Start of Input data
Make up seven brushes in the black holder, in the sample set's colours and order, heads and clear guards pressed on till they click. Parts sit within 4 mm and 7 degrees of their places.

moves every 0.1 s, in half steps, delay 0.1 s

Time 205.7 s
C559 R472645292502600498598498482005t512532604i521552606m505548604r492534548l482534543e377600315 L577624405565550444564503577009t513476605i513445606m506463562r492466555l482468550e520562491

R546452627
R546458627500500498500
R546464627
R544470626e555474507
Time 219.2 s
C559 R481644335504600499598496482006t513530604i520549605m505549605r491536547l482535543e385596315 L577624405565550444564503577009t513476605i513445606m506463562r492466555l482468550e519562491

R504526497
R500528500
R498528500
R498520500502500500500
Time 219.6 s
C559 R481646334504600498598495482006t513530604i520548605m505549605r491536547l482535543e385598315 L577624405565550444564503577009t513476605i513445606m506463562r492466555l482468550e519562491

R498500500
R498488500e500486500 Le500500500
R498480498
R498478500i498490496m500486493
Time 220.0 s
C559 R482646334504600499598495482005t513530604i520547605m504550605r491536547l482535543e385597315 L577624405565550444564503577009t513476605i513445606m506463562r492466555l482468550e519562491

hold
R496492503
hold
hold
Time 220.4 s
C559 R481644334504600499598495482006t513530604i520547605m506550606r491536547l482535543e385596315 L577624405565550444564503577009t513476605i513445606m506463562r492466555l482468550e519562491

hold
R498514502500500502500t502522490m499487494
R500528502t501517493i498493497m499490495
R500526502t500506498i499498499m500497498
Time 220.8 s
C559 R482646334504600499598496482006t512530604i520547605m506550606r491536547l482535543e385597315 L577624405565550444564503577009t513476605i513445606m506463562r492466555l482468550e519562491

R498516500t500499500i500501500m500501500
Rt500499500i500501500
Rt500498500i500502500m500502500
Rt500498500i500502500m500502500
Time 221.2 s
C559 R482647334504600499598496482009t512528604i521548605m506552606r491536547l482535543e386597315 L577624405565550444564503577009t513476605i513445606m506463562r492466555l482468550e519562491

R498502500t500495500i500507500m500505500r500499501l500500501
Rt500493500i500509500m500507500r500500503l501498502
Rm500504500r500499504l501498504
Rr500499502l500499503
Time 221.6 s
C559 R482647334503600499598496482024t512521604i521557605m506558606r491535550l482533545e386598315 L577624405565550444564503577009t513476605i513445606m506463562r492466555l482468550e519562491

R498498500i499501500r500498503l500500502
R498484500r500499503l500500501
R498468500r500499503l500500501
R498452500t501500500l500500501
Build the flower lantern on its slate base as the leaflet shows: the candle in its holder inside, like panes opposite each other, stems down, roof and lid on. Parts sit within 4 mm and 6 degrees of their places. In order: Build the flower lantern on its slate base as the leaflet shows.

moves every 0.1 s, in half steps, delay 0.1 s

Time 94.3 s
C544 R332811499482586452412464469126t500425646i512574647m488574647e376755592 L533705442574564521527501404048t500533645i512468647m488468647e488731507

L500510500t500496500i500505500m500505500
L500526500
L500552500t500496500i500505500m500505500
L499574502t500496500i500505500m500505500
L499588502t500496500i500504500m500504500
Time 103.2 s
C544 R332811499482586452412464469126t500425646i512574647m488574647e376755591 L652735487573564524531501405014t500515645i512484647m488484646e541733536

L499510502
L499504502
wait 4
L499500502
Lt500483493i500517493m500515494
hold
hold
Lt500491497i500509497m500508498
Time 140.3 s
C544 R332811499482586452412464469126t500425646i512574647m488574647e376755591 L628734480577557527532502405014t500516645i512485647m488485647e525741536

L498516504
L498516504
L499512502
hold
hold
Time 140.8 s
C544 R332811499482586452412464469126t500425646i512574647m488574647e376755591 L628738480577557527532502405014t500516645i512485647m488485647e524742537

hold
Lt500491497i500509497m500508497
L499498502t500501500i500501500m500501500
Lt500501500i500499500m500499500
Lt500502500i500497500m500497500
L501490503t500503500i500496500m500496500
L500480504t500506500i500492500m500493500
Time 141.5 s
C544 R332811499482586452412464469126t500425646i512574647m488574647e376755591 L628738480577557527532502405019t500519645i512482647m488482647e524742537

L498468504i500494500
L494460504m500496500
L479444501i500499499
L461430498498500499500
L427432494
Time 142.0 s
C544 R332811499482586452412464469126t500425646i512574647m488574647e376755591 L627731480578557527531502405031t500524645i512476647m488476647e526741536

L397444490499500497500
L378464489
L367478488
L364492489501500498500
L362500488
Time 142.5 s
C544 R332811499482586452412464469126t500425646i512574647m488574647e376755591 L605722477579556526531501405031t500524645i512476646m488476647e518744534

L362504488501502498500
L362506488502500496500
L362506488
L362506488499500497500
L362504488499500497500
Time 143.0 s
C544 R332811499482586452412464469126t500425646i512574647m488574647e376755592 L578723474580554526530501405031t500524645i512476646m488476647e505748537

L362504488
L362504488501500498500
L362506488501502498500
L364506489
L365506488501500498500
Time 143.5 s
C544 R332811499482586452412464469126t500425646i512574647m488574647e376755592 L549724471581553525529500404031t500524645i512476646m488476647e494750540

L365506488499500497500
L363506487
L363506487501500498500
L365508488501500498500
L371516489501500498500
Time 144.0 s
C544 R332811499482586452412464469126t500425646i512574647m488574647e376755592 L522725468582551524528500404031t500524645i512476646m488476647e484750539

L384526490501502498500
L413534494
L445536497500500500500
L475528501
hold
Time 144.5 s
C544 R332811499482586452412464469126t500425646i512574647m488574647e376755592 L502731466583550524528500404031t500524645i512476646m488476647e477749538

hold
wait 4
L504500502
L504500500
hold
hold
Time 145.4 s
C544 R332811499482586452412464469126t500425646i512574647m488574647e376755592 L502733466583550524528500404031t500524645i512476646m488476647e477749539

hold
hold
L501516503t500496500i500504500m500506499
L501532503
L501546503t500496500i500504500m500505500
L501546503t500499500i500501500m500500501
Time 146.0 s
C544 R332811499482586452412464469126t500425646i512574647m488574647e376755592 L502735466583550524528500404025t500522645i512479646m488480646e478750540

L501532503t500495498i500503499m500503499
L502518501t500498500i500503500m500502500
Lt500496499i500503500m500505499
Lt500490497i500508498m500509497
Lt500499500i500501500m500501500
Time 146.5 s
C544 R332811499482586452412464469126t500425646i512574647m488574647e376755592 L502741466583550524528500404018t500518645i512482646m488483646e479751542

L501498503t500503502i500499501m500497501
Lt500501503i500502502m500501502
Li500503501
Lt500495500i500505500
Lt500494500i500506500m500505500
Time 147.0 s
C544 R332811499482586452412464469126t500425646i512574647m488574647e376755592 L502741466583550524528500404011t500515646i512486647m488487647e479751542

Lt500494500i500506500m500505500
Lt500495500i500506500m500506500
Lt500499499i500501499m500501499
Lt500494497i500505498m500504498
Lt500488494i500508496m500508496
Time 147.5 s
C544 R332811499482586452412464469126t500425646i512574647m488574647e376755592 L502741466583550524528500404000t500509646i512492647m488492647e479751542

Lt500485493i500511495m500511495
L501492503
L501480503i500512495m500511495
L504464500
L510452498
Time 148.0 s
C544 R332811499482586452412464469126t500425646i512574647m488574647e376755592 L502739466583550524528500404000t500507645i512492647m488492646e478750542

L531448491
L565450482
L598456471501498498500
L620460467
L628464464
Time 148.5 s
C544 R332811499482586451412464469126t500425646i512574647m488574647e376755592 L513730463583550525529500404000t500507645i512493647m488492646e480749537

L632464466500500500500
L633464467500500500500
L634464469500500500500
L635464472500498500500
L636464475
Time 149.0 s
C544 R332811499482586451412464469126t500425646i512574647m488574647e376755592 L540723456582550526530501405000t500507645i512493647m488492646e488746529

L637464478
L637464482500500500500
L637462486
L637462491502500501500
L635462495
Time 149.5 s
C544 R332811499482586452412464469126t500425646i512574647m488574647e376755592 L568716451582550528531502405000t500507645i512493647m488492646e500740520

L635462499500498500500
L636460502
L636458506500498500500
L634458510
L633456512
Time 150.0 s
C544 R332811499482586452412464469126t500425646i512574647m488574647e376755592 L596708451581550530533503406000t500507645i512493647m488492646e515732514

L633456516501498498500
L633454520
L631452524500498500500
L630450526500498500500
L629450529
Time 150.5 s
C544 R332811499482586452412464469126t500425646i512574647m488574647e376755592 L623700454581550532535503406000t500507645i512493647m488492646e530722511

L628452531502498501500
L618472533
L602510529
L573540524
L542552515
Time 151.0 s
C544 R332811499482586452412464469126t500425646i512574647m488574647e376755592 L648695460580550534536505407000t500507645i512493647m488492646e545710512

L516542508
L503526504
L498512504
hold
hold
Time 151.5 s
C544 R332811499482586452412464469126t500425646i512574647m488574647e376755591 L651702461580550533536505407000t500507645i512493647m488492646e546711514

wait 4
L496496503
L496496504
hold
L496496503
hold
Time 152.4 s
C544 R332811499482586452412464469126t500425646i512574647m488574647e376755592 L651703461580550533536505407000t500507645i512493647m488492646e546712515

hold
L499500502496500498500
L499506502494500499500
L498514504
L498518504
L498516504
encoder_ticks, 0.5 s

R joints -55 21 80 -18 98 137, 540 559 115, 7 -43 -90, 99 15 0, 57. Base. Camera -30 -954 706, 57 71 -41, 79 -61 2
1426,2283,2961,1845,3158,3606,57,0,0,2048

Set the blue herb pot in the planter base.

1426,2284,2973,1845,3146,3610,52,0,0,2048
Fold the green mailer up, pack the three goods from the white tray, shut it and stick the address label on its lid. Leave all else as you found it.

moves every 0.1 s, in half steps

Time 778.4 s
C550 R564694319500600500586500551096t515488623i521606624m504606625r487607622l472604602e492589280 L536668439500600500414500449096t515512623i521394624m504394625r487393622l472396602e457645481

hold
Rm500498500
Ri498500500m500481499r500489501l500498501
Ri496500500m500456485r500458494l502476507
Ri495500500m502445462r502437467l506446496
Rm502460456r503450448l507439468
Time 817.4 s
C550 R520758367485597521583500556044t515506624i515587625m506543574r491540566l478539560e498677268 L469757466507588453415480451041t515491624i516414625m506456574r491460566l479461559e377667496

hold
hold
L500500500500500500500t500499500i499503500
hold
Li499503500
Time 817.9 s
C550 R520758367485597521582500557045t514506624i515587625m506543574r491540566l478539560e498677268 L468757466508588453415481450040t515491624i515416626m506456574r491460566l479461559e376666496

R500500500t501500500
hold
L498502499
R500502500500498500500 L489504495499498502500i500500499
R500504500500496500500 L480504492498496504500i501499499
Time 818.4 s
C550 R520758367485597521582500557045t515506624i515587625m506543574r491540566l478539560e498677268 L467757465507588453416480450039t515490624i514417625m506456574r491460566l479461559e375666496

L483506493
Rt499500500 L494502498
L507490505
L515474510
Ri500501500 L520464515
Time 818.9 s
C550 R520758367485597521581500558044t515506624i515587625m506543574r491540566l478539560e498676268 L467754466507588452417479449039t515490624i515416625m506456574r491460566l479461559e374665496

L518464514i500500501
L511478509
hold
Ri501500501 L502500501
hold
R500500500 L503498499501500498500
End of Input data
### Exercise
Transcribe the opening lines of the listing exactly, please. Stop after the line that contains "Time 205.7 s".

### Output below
Make up seven brushes in the black holder, in the sample set's colours and order, heads and clear guards pressed on till they click. Parts sit within 4 mm and 7 degrees of their places.

moves every 0.1 s, in half steps, delay 0.1 s

Time 205.7 s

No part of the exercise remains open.